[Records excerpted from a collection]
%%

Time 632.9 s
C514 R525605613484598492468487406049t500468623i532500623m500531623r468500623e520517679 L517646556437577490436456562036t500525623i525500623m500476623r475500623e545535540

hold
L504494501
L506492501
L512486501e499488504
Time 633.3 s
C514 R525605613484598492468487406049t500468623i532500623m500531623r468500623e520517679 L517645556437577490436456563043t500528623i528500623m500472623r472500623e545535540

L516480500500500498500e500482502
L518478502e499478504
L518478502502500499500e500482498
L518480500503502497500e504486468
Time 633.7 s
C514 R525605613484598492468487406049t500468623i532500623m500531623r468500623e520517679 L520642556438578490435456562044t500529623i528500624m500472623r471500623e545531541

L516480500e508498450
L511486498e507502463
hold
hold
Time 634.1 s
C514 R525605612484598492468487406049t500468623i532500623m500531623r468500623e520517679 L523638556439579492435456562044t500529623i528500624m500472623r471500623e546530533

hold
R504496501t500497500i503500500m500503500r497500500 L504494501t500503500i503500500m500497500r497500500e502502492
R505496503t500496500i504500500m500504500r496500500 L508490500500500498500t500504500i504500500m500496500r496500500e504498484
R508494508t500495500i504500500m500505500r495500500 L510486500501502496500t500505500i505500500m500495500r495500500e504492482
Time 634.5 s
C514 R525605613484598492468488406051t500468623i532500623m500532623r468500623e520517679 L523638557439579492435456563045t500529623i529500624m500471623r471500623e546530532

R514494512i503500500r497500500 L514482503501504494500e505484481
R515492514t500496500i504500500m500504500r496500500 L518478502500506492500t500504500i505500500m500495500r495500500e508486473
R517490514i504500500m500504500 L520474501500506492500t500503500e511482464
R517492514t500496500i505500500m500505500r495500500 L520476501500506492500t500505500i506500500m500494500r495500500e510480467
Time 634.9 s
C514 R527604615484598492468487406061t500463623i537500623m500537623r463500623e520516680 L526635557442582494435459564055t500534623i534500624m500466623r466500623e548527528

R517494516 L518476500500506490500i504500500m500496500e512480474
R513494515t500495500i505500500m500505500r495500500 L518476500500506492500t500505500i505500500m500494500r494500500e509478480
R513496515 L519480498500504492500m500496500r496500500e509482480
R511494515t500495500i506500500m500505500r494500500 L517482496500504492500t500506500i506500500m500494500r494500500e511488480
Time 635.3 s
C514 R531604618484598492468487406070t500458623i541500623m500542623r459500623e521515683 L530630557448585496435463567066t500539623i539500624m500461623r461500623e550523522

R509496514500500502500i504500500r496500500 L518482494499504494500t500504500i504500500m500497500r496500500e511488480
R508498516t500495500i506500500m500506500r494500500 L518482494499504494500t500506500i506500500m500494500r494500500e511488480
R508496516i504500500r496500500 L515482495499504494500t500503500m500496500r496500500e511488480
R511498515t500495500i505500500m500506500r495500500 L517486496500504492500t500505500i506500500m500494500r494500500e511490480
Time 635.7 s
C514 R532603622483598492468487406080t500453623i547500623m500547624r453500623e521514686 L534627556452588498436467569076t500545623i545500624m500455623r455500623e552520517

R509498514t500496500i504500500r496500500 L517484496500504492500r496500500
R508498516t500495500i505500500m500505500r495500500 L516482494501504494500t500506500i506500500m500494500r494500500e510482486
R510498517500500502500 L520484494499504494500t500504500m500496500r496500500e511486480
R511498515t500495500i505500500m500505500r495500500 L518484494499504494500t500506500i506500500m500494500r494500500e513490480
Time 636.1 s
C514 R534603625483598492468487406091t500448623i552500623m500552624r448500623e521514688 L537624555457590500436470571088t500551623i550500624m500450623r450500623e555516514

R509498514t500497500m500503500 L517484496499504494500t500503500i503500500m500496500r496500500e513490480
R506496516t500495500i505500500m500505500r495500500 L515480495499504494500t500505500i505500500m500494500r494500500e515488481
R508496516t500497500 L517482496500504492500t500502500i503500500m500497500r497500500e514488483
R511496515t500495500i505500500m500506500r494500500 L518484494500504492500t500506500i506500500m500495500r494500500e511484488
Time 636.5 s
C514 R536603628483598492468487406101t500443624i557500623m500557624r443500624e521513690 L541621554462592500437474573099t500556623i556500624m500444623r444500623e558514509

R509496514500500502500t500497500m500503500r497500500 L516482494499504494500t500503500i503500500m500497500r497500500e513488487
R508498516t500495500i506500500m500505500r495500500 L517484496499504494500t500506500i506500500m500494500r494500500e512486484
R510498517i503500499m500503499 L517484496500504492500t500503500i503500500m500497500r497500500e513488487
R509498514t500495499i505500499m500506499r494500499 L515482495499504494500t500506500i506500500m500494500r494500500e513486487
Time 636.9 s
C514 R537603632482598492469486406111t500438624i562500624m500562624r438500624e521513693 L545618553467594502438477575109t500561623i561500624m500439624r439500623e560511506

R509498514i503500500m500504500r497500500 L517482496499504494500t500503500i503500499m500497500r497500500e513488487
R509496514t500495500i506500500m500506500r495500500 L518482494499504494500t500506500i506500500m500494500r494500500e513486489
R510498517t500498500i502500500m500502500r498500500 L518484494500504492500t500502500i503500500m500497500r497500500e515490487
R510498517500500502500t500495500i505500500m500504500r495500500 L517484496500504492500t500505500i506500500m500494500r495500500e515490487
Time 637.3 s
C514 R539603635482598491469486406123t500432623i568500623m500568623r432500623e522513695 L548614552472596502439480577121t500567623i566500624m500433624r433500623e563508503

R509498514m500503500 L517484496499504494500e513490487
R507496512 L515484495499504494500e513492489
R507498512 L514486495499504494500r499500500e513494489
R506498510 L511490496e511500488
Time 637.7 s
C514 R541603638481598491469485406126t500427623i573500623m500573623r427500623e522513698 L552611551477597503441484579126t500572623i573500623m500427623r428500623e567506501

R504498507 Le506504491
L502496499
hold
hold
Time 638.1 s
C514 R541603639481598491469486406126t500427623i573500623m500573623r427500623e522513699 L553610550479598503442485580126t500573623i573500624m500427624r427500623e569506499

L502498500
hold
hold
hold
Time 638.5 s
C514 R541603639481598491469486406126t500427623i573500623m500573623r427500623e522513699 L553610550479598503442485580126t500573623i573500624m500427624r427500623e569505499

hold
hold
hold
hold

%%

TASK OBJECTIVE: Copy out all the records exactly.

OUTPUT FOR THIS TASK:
Time 632.9 s
C514 R525605613484598492468487406049t500468623i532500623m500531623r468500623e520517679 L517646556437577490436456562036t500525623i525500623m500476623r475500623e545535540

hold
L504494501
L506492501
L512486501e499488504
Time 633.3 s
C514 R525605613484598492468487406049t500468623i532500623m500531623r468500623e520517679 L517645556437577490436456563043t500528623i528500623m500472623r472500623e545535540

L516480500500500498500e500482502
L518478502e499478504
L518478502502500499500e500482498
L518480500503502497500e504486468
Time 633.7 s
C514 R525605613484598492468487406049t500468623i532500623m500531623r468500623e520517679 L520642556438578490435456562044t500529623i528500624m500472623r471500623e545531541

L516480500e508498450
L511486498e507502463
hold
hold
Time 634.1 s
C514 R525605612484598492468487406049t500468623i532500623m500531623r468500623e520517679 L523638556439579492435456562044t500529623i528500624m500472623r471500623e546530533

hold
R504496501t500497500i503500500m500503500r497500500 L504494501t500503500i503500500m500497500r497500500e502502492
R505496503t500496500i504500500m500504500r496500500 L508490500500500498500t500504500i504500500m500496500r496500500e504498484
R508494508t500495500i504500500m500505500r495500500 L510486500501502496500t500505500i505500500m500495500r495500500e504492482
Time 634.5 s
C514 R525605613484598492468488406051t500468623i532500623m500532623r468500623e520517679 L523638557439579492435456563045t500529623i529500624m500471623r471500623e546530532

R514494512i503500500r497500500 L514482503501504494500e505484481
R515492514t500496500i504500500m500504500r496500500 L518478502500506492500t500504500i505500500m500495500r495500500e508486473
R517490514i504500500m500504500 L520474501500506492500t500503500e511482464
R517492514t500496500i505500500m500505500r495500500 L520476501500506492500t500505500i506500500m500494500r495500500e510480467
Time 634.9 s
C514 R527604615484598492468487406061t500463623i537500623m500537623r463500623e520516680 L526635557442582494435459564055t500534623i534500624m500466623r466500623e548527528

R517494516 L518476500500506490500i504500500m500496500e512480474
R513494515t500495500i505500500m500505500r495500500 L518476500500506492500t500505500i505500500m500494500r494500500e509478480
R513496515 L519480498500504492500m500496500r496500500e509482480
R511494515t500495500i506500500m500505500r494500500 L517482496500504492500t500506500i506500500m500494500r494500500e511488480
Time 635.3 s
C514 R531604618484598492468487406070t500458623i541500623m500542623r459500623e521515683 L530630557448585496435463567066t500539623i539500624m500461623r461500623e550523522

R509496514500500502500i504500500r496500500 L518482494499504494500t500504500i504500500m500497500r496500500e511488480
R508498516t500495500i506500500m500506500r494500500 L518482494499504494500t500506500i506500500m500494500r494500500e511488480
R508496516i504500500r496500500 L515482495499504494500t500503500m500496500r496500500e511488480
R511498515t500495500i505500500m500506500r495500500 L517486496500504492500t500505500i506500500m500494500r494500500e511490480
Time 635.7 s
C514 R532603622483598492468487406080t500453623i547500623m500547624r453500623e521514686 L534627556452588498436467569076t500545623i545500624m500455623r455500623e552520517

R509498514t500496500i504500500r496500500 L517484496500504492500r496500500
R508498516t500495500i505500500m500505500r495500500 L516482494501504494500t500506500i506500500m500494500r494500500e510482486
R510498517500500502500 L520484494499504494500t500504500m500496500r496500500e511486480
R511498515t500495500i505500500m500505500r495500500 L518484494499504494500t500506500i506500500m500494500r494500500e513490480
Time 636.1 s
C514 R534603625483598492468487406091t500448623i552500623m500552624r448500623e521514688 L537624555457590500436470571088t500551623i550500624m500450623r450500623e555516514

R509498514t500497500m500503500 L517484496499504494500t500503500i503500500m500496500r496500500e513490480
R506496516t500495500i505500500m500505500r495500500 L515480495499504494500t500505500i505500500m500494500r494500500e515488481
R508496516t500497500 L517482496500504492500t500502500i503500500m500497500r497500500e514488483
R511496515t500495500i505500500m500506500r494500500 L518484494500504492500t500506500i506500500m500495500r494500500e511484488
Time 636.5 s
C514 R536603628483598492468487406101t500443624i557500623m500557624r443500624e521513690 L541621554462592500437474573099t500556623i556500624m500444623r444500623e558514509

R509496514500500502500t500497500m500503500r497500500 L516482494499504494500t500503500i503500500m500497500r497500500e513488487
R508498516t500495500i506500500m500505500r495500500 L517484496499504494500t500506500i506500500m500494500r494500500e512486484
R510498517i503500499m500503499 L517484496500504492500t500503500i503500500m500497500r497500500e513488487
R509498514t500495499i505500499m500506499r494500499 L515482495499504494500t500506500i506500500m500494500r494500500e513486487
Time 636.9 s
C514 R537603632482598492469486406111t500438624i562500624m500562624r438500624e521513693 L545618553467594502438477575109t500561623i561500624m500439624r439500623e560511506

R509498514i503500500m500504500r497500500 L517482496499504494500t500503500i503500499m500497500r497500500e513488487
R509496514t500495500i506500500m500506500r495500500 L518482494499504494500t500506500i506500500m500494500r494500500e513486489
R510498517t500498500i502500500m500502500r498500500 L518484494500504492500t500502500i503500500m500497500r497500500e515490487
R510498517500500502500t500495500i505500500m500504500r495500500 L517484496500504492500t500505500i506500500m500494500r495500500e515490487
Time 637.3 s
C514 R539603635482598491469486406123t500432623i568500623m500568623r432500623e522513695 L548614552472596502439480577121t500567623i566500624m500433624r433500623e563508503

R509498514m500503500 L517484496499504494500e513490487
R507496512 L515484495499504494500e513492489
R507498512 L514486495499504494500r499500500e513494489
R506498510 L511490496e511500488
Time 637.7 s
C514 R541603638481598491469485406126t500427623i573500623m500573623r427500623e522513698 L552611551477597503441484579126t500572623i573500623m500427623r428500623e567506501

R504498507 Le506504491
L502496499
hold
hold
Time 638.1 s
C514 R541603639481598491469486406126t500427623i573500623m500573623r427500623e522513699 L553610550479598503442485580126t500573623i573500624m500427624r427500623e569506499

L502498500
hold
hold
hold
Time 638.5 s
C514 R541603639481598491469486406126t500427623i573500623m500573623r427500623e522513699 L553610550479598503442485580126t500573623i573500624m500427624r427500623e569505499

hold
hold
hold
hold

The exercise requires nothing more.